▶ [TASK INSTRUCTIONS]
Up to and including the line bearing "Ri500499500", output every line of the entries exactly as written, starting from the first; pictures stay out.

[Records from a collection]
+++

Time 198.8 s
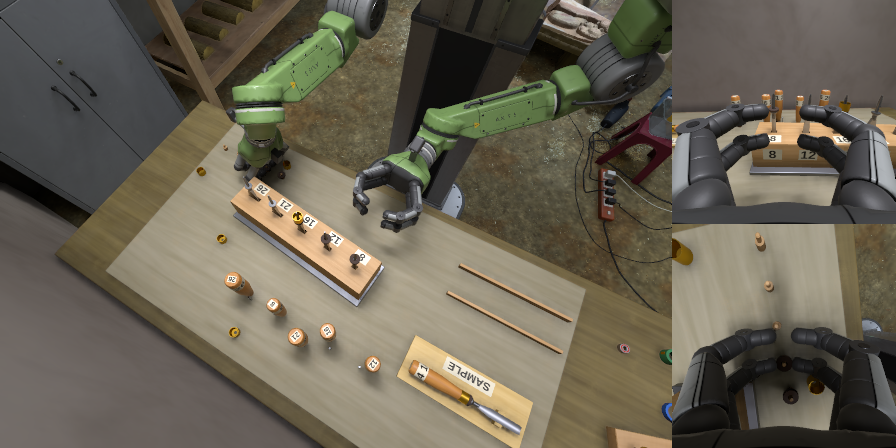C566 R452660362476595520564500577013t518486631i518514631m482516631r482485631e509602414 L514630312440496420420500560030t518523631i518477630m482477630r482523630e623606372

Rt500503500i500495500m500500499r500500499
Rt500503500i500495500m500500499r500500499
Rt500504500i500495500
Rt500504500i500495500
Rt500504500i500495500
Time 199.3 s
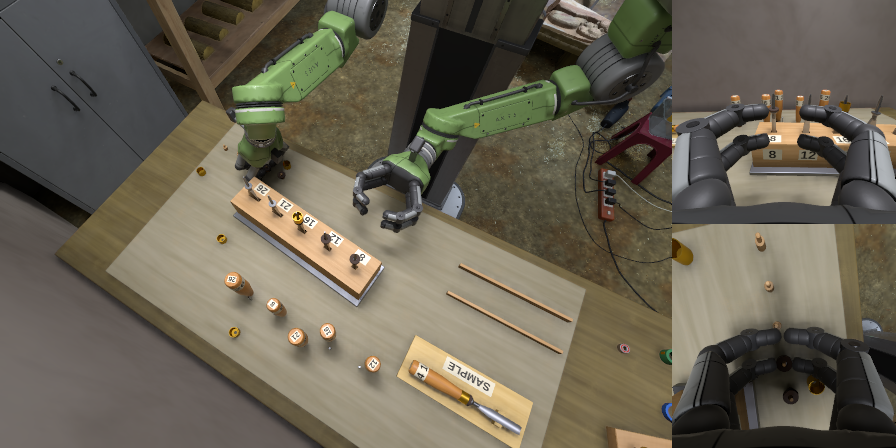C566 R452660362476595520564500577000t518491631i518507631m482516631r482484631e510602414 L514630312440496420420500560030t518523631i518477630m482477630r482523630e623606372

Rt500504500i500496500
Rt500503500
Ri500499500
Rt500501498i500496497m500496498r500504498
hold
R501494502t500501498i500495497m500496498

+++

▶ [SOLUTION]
Time 198.8 s
C566 R452660362476595520564500577013t518486631i518514631m482516631r482485631e509602414 L514630312440496420420500560030t518523631i518477630m482477630r482523630e623606372

Rt500503500i500495500m500500499r500500499
Rt500503500i500495500m500500499r500500499
Rt500504500i500495500
Rt500504500i500495500
Rt500504500i500495500
Time 199.3 s
C566 R452660362476595520564500577000t518491631i518507631m482516631r482484631e510602414 L514630312440496420420500560030t518523631i518477630m482477630r482523630e623606372

Rt500504500i500496500
Rt500503500
Ri500499500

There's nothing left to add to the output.